En la Rusia de hoy, una pareja de clase media-alta atraviesa un divorcio espantoso, de maltratos y ofensas. Será determinante la pelea por la custodia de su hijo de doce años, Alyosha (Aleksei Rozin): ninguno de los dos quiere cuidarlo. Sin amor (2017, Andrei Zvyagintsev), nominada al Oscar para Mejor película extranjera, tiene el título perfecto.

Los padres de Alyosha tienen nuevas parejas, la de él está embarazada, la de ella es un hombre de negocios tan frío como los paisajes invernales de la ciudad rusa. El pequeño Alyosha sabe bien que ninguno de los dos quiere velar por él. Un día, en pleno desastre de papeles y firmas por la venta del apartamento donde ella aún vive con el niño, este desaparece. Zvyagintsev acompaña a los padres muy de cerca, como escudriñando atentamente por si en algún momento, en un gesto mínimo, llegasen a revelar algo de alivio.

Zvyagintsev, fiel a su estilo y su tema, opera como los grandes artistas: ha tomado para sí desde su ópera prima El regreso (2003) la figura del padre, la familia, y en última instancia el Estado, para hablar de Rusia y de los hombres. Y no la ha soltado. Tan grave como en cintas anteriores, la puesta en escena responde estrictamente a su narrativa con precisión de cirujano. Y resulta todo, una cadena de desdichas y vilezas: desde la abuela materna del niño, infame y ruin, hasta los abogados y otros personajes periféricos. Los planos muestran los árboles desde abajo hacia arriba, desnudos, recorriendo ese camino que va estrechándose de sus troncos a sus ramas hasta llegar a la nada.

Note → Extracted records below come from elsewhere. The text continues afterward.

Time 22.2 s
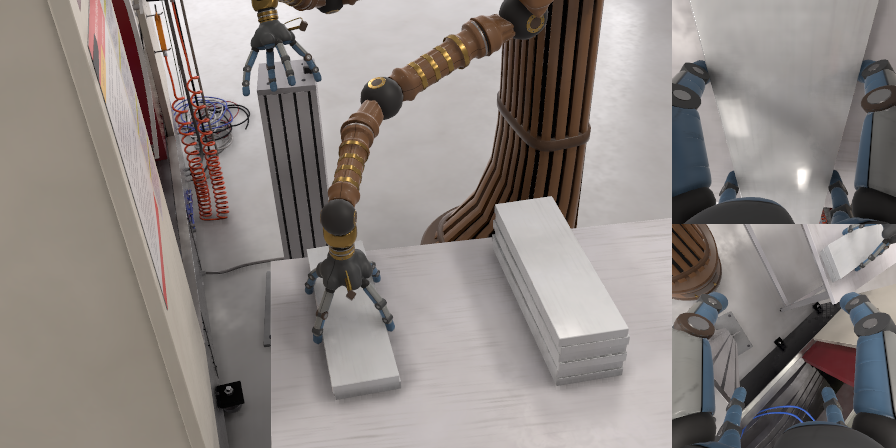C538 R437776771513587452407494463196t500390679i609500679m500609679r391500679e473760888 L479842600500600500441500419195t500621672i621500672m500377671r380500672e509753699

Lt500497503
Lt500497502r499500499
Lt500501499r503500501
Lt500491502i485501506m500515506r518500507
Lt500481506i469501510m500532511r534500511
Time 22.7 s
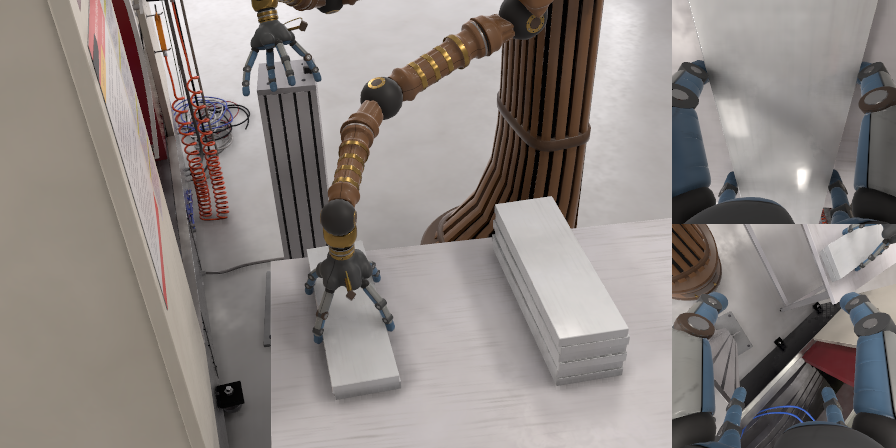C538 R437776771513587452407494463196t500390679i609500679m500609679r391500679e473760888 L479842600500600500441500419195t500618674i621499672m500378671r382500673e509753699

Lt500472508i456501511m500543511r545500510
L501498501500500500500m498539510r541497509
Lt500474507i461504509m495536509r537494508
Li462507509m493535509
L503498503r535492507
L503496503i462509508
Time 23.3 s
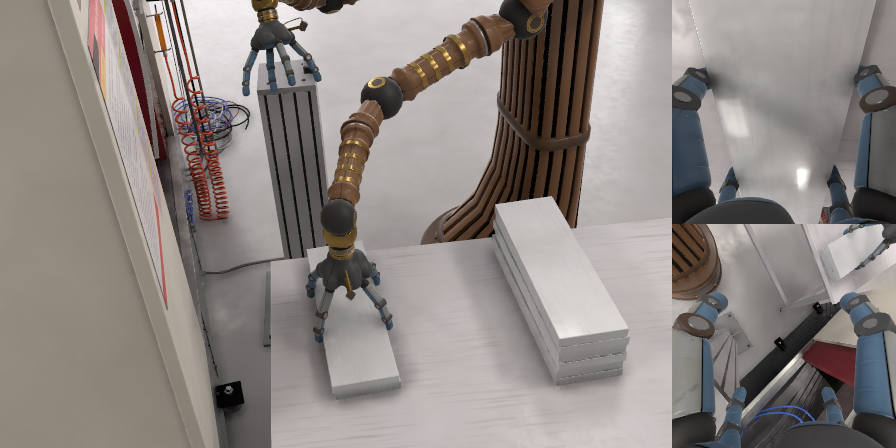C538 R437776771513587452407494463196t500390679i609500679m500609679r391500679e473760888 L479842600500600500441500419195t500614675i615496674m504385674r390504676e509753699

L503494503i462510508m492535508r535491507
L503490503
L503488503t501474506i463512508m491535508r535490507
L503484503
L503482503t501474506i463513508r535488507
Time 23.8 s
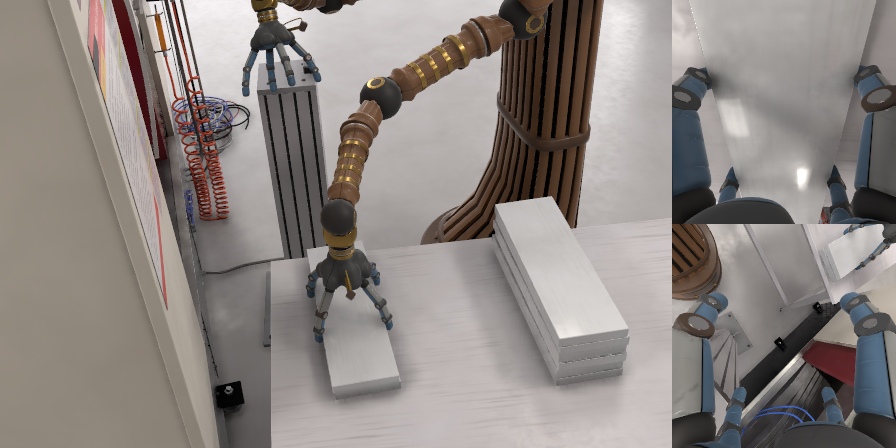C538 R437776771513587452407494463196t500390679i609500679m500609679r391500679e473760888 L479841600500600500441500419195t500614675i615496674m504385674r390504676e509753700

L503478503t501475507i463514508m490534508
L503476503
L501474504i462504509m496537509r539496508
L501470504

Cuenta el escritor Luigi Zoja (en El gesto de Héctor, Taurus) que uno de los primeros indicios de lo que sería la figura del padre hace millones de años, es que el macho monógamo decide que debe volver: no solo al espacio físico donde están la pareja y la prole, sino a uno psíquico. La seguridad y alimentación de estos grupos suponían la partida y el regreso de los machos, y este último forjaba un sentido de pertenencia. “Así descubrieron el retorno a la familia y la añoranza”, dice Zoja. Y añade: “Tal vez –digámoslo con suavidad, porque se trata de una palabra exigente– inventaron el amor”. En la cinta de Zvyagintsev no hay añoranza, ni mucho menos regreso. En ninguno de los personajes. La familia ya no es; si acaso, se señala como obstáculo, no se sabe para qué, pues no hay finalidad. Y siguiendo el estilo del autor ruso, todo esto es a la vez formal y simbólico: la Rusia sin familia, sin el retorno del padre, y con todos los quiebres psíquicos que esto tiene como consecuencia. De ahí quizá el zarismo de traje Kiton i Brioni que gobierna en el Kremlin y que tanto parece gustar a los propios rusos.

Una radiografía de Rusia que le ha valido al cineasta, de nuevo, el calificativo de apátrida por parte de sus gobernantes, el drama Sin amor –ya lo ha dicho el crítico español Ángel Quintana– va sobre la desaparición de ese niño, o lo que en este caso es lo mismo, sobre la desaparición del futuro.